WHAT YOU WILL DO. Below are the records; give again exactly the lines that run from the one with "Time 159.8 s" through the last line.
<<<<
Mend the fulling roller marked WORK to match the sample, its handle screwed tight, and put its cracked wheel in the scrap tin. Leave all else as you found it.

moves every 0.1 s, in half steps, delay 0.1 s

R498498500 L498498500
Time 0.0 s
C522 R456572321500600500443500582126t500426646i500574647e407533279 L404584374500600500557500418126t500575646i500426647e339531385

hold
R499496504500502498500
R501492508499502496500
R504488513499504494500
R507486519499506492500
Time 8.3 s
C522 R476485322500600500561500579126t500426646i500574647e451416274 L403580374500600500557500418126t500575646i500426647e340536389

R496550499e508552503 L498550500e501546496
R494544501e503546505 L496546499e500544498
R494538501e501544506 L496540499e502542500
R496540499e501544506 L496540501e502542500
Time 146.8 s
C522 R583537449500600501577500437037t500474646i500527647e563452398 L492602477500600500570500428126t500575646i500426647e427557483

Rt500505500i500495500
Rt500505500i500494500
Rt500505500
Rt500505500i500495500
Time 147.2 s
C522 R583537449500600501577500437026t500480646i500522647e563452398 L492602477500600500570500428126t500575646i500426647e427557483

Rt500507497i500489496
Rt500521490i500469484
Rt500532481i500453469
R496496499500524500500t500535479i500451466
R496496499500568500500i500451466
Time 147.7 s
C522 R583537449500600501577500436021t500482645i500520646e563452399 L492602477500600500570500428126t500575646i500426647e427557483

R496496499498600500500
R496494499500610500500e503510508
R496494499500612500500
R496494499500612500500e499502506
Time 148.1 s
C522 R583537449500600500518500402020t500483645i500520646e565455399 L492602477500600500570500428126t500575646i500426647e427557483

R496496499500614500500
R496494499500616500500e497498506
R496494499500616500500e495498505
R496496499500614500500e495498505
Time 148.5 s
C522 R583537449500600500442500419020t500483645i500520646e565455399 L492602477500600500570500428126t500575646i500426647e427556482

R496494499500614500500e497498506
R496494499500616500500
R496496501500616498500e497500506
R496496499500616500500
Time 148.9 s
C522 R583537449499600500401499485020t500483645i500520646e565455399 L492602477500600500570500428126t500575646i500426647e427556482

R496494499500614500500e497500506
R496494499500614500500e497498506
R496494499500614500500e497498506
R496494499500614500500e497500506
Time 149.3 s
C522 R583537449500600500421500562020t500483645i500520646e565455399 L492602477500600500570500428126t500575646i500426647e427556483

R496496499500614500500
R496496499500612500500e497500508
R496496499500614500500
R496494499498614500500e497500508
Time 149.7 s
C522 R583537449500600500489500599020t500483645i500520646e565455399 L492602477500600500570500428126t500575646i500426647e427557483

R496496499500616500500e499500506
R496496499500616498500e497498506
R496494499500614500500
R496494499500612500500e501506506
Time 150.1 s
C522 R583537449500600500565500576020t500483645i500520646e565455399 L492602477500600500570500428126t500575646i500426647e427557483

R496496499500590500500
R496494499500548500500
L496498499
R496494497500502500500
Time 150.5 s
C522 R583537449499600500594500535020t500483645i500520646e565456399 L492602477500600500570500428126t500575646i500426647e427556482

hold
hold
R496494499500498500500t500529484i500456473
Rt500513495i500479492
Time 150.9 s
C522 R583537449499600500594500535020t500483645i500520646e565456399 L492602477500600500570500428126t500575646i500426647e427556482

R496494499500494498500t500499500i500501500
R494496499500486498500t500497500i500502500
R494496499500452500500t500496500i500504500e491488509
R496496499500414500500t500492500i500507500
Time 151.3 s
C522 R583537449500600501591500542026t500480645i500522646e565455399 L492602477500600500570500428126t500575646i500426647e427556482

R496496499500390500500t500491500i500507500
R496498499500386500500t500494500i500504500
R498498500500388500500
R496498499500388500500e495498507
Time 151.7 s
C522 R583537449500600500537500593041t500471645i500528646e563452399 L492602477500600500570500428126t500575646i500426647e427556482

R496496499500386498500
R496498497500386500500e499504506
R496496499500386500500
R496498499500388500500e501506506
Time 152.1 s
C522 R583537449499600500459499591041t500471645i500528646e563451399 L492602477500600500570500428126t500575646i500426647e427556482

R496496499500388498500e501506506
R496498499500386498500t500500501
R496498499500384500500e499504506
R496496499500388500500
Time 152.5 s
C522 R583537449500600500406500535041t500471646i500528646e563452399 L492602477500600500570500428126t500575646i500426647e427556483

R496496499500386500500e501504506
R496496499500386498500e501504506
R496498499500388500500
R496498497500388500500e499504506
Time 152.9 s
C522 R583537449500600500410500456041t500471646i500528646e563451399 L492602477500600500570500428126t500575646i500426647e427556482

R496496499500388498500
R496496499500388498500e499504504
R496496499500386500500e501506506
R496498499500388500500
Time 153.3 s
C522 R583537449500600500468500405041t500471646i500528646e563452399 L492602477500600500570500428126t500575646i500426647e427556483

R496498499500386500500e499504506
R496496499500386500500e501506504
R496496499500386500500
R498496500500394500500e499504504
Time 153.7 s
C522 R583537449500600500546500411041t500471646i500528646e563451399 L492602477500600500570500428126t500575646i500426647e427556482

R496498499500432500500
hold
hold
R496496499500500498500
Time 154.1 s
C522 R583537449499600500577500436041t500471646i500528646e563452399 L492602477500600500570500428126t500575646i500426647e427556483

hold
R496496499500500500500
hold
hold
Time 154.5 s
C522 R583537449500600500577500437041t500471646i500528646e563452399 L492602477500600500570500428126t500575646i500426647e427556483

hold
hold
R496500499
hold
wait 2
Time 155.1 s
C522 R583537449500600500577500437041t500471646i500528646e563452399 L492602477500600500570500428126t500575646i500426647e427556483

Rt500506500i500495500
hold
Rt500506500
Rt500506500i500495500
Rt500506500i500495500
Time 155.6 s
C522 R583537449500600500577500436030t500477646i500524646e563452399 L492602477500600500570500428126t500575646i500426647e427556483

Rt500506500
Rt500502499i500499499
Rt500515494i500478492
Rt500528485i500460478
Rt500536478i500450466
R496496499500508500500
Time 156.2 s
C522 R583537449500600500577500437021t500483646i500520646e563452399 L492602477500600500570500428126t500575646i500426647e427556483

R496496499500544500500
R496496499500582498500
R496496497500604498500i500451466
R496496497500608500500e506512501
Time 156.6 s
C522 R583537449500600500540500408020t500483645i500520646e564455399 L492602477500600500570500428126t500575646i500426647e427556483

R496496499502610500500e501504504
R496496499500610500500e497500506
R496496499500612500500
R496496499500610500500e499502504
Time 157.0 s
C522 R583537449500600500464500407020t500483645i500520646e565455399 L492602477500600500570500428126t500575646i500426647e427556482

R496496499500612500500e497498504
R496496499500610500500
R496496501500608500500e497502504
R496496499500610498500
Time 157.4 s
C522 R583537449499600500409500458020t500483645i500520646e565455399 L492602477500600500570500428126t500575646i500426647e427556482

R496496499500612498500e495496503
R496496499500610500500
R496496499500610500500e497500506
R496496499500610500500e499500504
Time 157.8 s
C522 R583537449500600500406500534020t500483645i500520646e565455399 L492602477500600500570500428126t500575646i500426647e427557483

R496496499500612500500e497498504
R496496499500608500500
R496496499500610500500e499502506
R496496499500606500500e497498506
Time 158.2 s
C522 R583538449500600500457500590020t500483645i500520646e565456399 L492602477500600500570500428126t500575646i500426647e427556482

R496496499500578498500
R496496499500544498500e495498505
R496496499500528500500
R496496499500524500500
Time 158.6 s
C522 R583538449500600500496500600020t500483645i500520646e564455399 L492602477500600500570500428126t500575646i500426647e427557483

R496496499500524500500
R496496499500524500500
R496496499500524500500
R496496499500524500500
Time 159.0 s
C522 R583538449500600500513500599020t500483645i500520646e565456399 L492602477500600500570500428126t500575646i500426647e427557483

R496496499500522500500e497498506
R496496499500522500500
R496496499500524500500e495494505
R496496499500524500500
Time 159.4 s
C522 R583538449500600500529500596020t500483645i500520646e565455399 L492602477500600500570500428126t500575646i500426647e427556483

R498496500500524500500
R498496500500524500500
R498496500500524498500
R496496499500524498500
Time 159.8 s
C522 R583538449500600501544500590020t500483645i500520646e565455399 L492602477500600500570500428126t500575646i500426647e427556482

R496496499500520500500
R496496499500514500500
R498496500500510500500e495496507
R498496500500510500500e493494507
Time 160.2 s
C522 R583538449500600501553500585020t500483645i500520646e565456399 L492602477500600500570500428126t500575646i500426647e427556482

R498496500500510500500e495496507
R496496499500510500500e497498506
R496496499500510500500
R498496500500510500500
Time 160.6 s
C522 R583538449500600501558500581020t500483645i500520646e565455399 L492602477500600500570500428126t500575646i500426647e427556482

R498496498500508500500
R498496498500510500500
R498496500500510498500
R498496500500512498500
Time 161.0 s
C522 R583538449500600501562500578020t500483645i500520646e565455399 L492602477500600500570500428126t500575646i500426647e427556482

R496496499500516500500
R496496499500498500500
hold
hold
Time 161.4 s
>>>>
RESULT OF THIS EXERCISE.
Time 159.8 s
C522 R583538449500600501544500590020t500483645i500520646e565455399 L492602477500600500570500428126t500575646i500426647e427556482

R496496499500520500500
R496496499500514500500
R498496500500510500500e495496507
R498496500500510500500e493494507
Time 160.2 s
C522 R583538449500600501553500585020t500483645i500520646e565456399 L492602477500600500570500428126t500575646i500426647e427556482

R498496500500510500500e495496507
R496496499500510500500e497498506
R496496499500510500500
R498496500500510500500
Time 160.6 s
C522 R583538449500600501558500581020t500483645i500520646e565455399 L492602477500600500570500428126t500575646i500426647e427556482

R498496498500508500500
R498496498500510500500
R498496500500510498500
R498496500500512498500
Time 161.0 s
C522 R583538449500600501562500578020t500483645i500520646e565455399 L492602477500600500570500428126t500575646i500426647e427556482

R496496499500516500500
R496496499500498500500
hold
hold
Time 161.4 s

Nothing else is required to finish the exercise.